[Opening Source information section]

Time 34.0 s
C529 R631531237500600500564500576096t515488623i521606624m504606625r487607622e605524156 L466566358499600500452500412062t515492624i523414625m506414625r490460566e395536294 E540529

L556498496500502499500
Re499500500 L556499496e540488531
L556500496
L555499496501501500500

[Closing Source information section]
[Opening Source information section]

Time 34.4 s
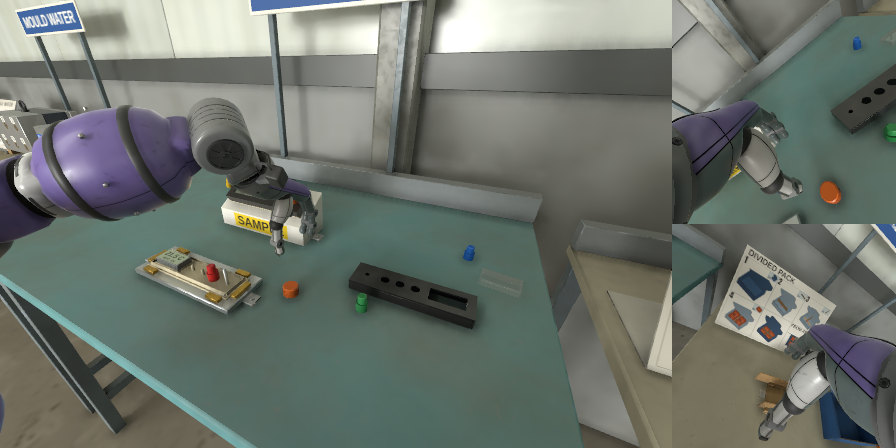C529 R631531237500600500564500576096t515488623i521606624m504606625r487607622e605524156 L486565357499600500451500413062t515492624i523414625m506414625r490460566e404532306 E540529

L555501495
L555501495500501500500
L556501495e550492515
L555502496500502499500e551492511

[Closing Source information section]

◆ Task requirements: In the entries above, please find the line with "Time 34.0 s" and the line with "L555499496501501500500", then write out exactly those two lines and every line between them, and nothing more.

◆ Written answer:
Time 34.0 s
C529 R631531237500600500564500576096t515488623i521606624m504606625r487607622e605524156 L466566358499600500452500412062t515492624i523414625m506414625r490460566e395536294 E540529

L556498496500502499500
Re499500500 L556499496e540488531
L556500496
L555499496501501500500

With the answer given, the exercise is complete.